Perintah zakat diperkuat lagi dalam Surah At-Taubah ayat 103, dimana Allah SWT berfirman: "Ambillah zakat dari sebagian harta mereka, dengan zakat itu kamu membersihkan dan mensucikan mereka, dan berdoalah untuk mereka. Sesungguhnya doa kamu itu menjadi ketenteraman jiwa bagi mereka." Ayat ini tidak hanya menegaskan kewajiban zakat tetapi juga menjelaskan fungsi dan dampaknya bagi pemberi zakat.

Dalam hadits, Rasulullah SAW juga telah menegaskan posisi zakat sebagai salah satu fondasi Islam. Dalam hadits yang diriwayatkan oleh Bukhari dan Muslim, Nabi SAW bersabda: "Islam dibangun di atas lima perkara: bersaksi bahwa tiada Tuhan selain Allah dan Muhammad adalah utusan-Nya, mendirikan shalat, menunaikan zakat, puasa Ramadhan dan haji ke Baitullah bagi yang mampu." Hadits ini secara tegas menempatkan zakat sebagai salah satu pilar fundamental dalam Islam.

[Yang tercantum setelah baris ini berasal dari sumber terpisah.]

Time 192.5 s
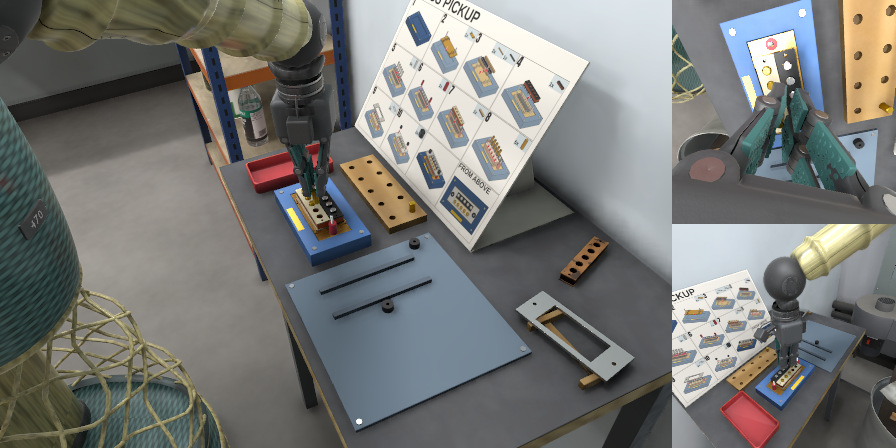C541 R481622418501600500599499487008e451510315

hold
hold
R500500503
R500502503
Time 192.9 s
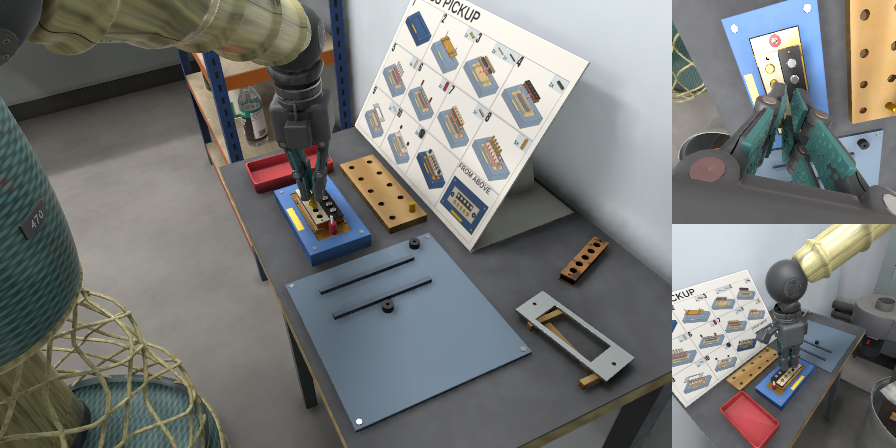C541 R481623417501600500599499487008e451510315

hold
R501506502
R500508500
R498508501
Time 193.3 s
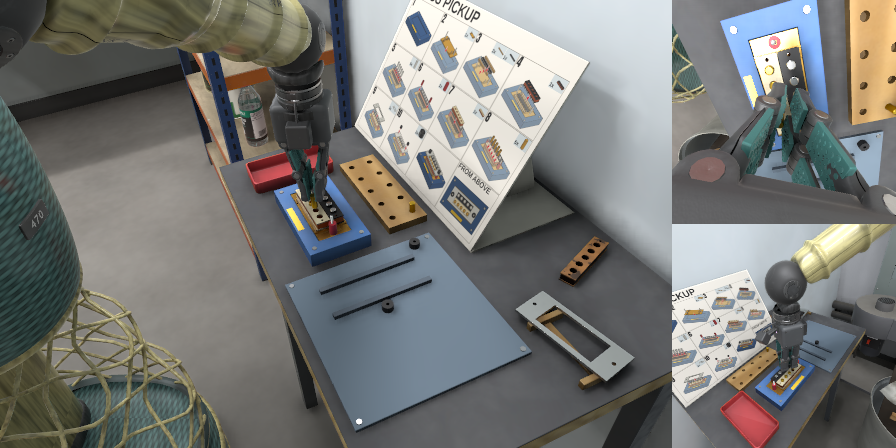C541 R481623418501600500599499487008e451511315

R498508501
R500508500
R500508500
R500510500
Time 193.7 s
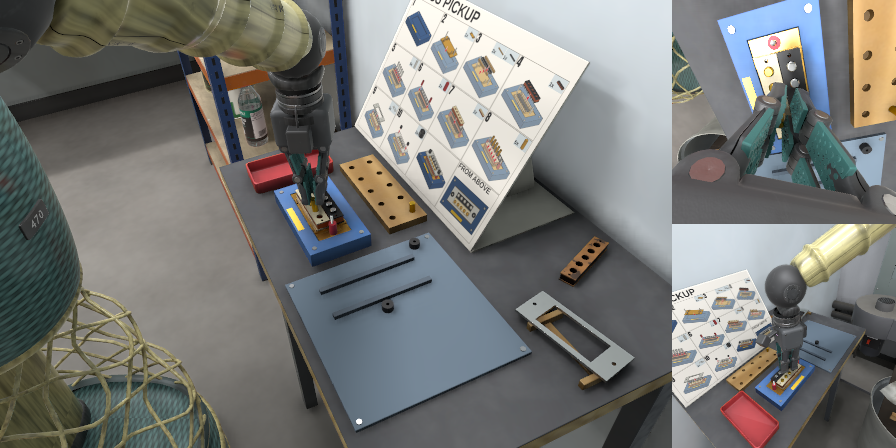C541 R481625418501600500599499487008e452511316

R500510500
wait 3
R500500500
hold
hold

Dalam konteks modern, kewajiban zakat telah diperkuat dengan regulasi di berbagai negara Muslim. Di Indonesia misalnya, pengelolaan zakat diatur dalam Undang-Undang No. 23 Tahun 2011 tentang Pengelolaan Zakat. Hal ini menunjukkan bahwa kewajiban zakat tidak hanya diakui dalam hukum agama tetapi juga dilindungi oleh hukum positif negara.

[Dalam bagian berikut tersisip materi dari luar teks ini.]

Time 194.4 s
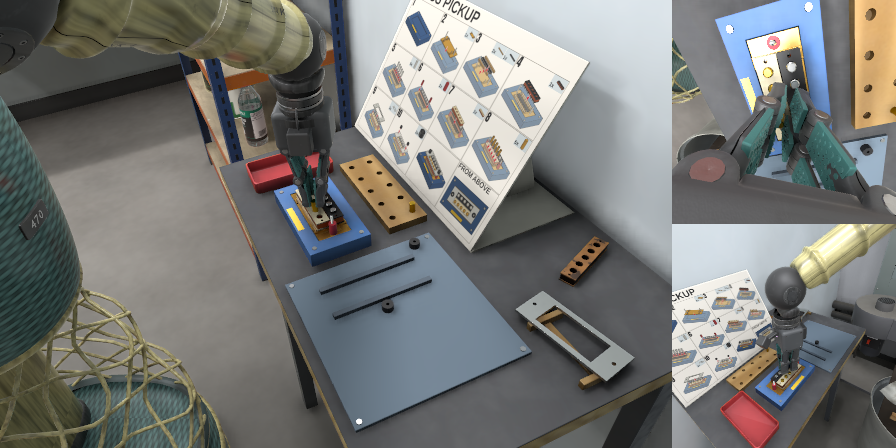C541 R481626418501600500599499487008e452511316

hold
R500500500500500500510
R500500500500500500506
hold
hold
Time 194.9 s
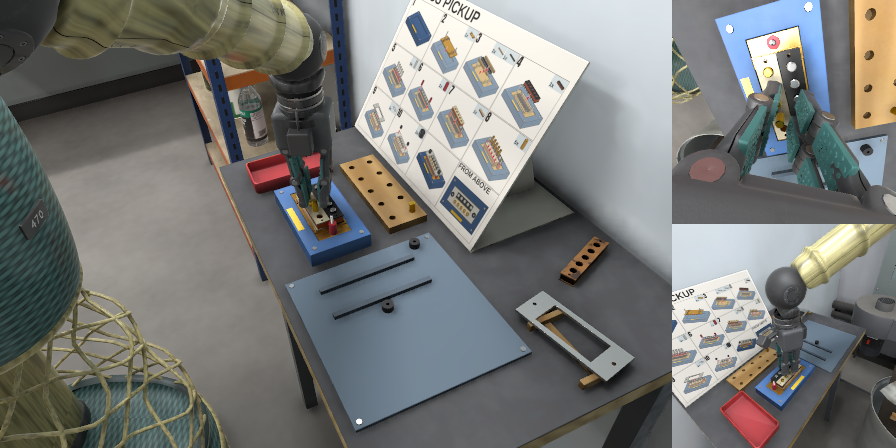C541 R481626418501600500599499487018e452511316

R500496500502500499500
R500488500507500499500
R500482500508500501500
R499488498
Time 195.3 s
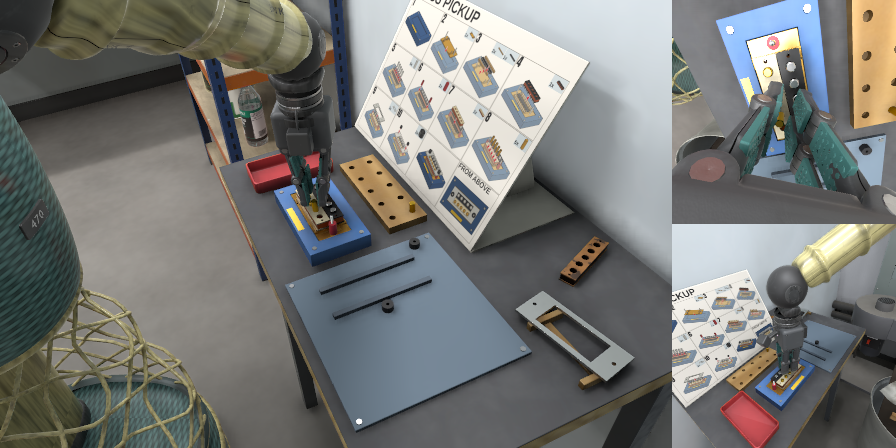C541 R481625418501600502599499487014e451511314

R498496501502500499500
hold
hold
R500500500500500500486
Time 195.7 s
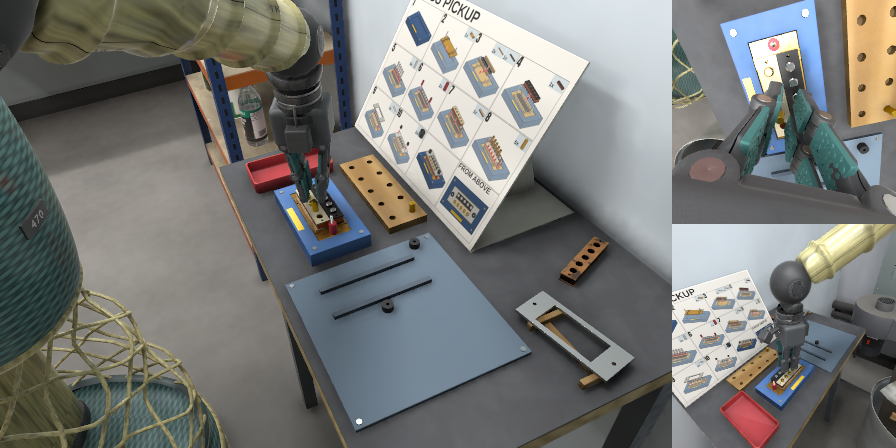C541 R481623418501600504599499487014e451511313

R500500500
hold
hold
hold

Berdasarkan dalil-dalil di atas, dapat disimpulkan bahwa zakat memiliki kedudukan yang sangat penting dalam Islam, baik sebagai kewajiban religius maupun instrumen sosial-ekonomi. Hukum wajibnya zakat didukung oleh dalil-dalil yang qath'i (pasti) dan telah menjadi kesepakatan ulama sepanjang sejarah Islam. Pemahaman yang mendalam tentang hukum dan dalil zakat ini diharapkan dapat meningkatkan kesadaran umat Islam untuk menunaikan zakat sesuai dengan ketentuan syariat.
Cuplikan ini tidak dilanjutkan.